Zaproponowałem wyłączenie Javy, bo może po prostu jakaś jej wersja powoduje błędy. Chodzi o sprawdzenie, co zawiesza twój komputer.

Masz jakiegoś antywirusa? Jeśli tak, spróbuj go wyłączyć. Jeśli nie - może warto sobie takowy sprawić? bigsmile
Może masz jakiś program monitorujący pracę systemu? Takie lubią czasami coś zawiesić.
Sprawdź, co z pamięcią wirtualną (panel sterowania -> system -> wydajność -> pamięć wirtualna). Najlepiej ustaw na automatyczne zarządzanie. Kiedyś sam miałem problemy z Operą po przypadkowym wyłączeniu pamięci wirtualnej.
Można by też sprawdzić sterowniki i zainstalować możliwie najnowsze. Opera jest wrażliwa na tym punkcie (szczególnie stery do grafiki).
To wszystko, co mi przychodzi na myśl...

JaDo napisał(a):

..a ja mam takie pytanko: jak uskutecznić to przeniesienie pamięci podręcznej na inny dysk.Podejrzewam,że gdzieś trzeba by było, "poprawić" jakiś wpis.Szukałem w tych .ini ale nie znalazłem.

Tak sobie działałem czas jakiś bez tego keszowania ale strasznie mi się zmula RAM.Mam tylko 196MB-100MHz.W pewnych momentach mam blisko 100MB samej Opery.W ogóle czasami nie chce mi "wyjść" z RAM-u po zamknęciu.Teraz od jakiejś godzinki mam 20MB pamięci podręcznej.Stronki ładują się szybciej,szczególnie te na których jestem co 15-30 min.

Mam nowy szybszy dysk i tam bym sobie to chciał przerzucić razem z wirtualną.

PS.Nie wiem o co chodzi ale tak-pod profile w postach mam teraz przycisk GO.To samo pod datą postu.W smilies mam wielkie czerwone N jak w avatarze Nasty-ego.To jest smile.gif.Czyli w postach mi się tez tak wyświetla.A na dole topicu mam dwa rzędy świętych mikołajów.Nie,nie nic nie piłem.... .Jeszcze jeden smilies wyświetla mi się jako biały podłużny pasek ->idea.gif .

7.54u2 java 1.5.01 WinXP Pro

ps.2 jak sobie odświeżyłem forum to te "goły" zniknęły.Pokazała się tez cała plejada smilies.Wcześniej ich nie było.Czyli chyba wszystko już oki.

andol napisał(a):

Originally posted by JaDo
..a ja mam takie pytanko: jak uskutecznić to przeniesienie pamięci podręcznej na inny dysk.



Np. http://my.opera.com/forums/showthread.php?s=&threadid=32279&highlight=cache4

(Hasło kluczowe: cache4)

JaDo napisał(a):

..hehe "zwycięstwo"! up party sing drunk .To mi się podoba.Dziękuję.
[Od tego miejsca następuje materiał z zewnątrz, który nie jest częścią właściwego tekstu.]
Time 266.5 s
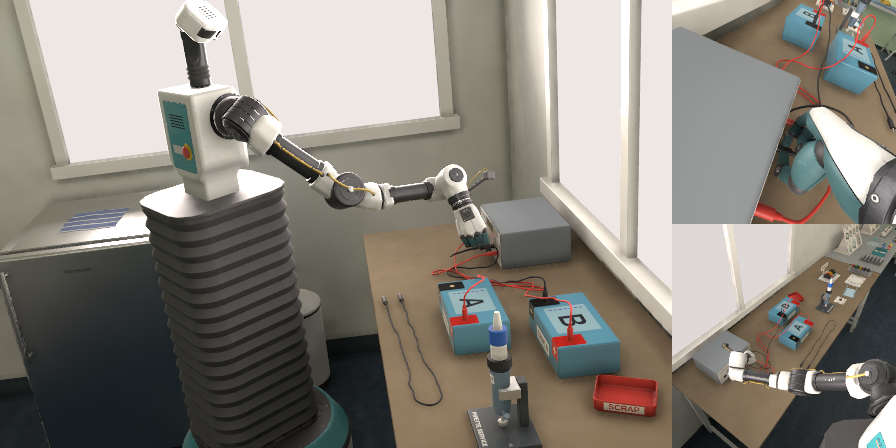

A ten "stary" cache?Zostawić,wywalić?

Oczywiście zamknąłem Operę przed tą operacją...ale wszedłem jeszcze do menedżera zadań a ona se tam siedzi w najlepsze bigeyes ... .No to ciach.Mam to od wersji 7.54.W 7.23 nie miałem takiego problemu.Ale wtedy miałem np. skórkę native a teraz jakiegoś Emila.Może to to?.Sam nie wiem.

ps.Hmm ... jak przyszło powiadomienie o odp., kliknąłem i znowu miałem to wielkie czerwone "N".... .Odświeżanko i spoko.

Pozdrawiam

andol napisał(a):

Originally posted by JaDo
i znowu miałem to wielkie czerwone "N".... .Odświeżanko i spoko.



Spotkało mnie coś podobnego 2 razy w życiu. wink
To jakiś "przejściowy" problem z indeksem cache'u.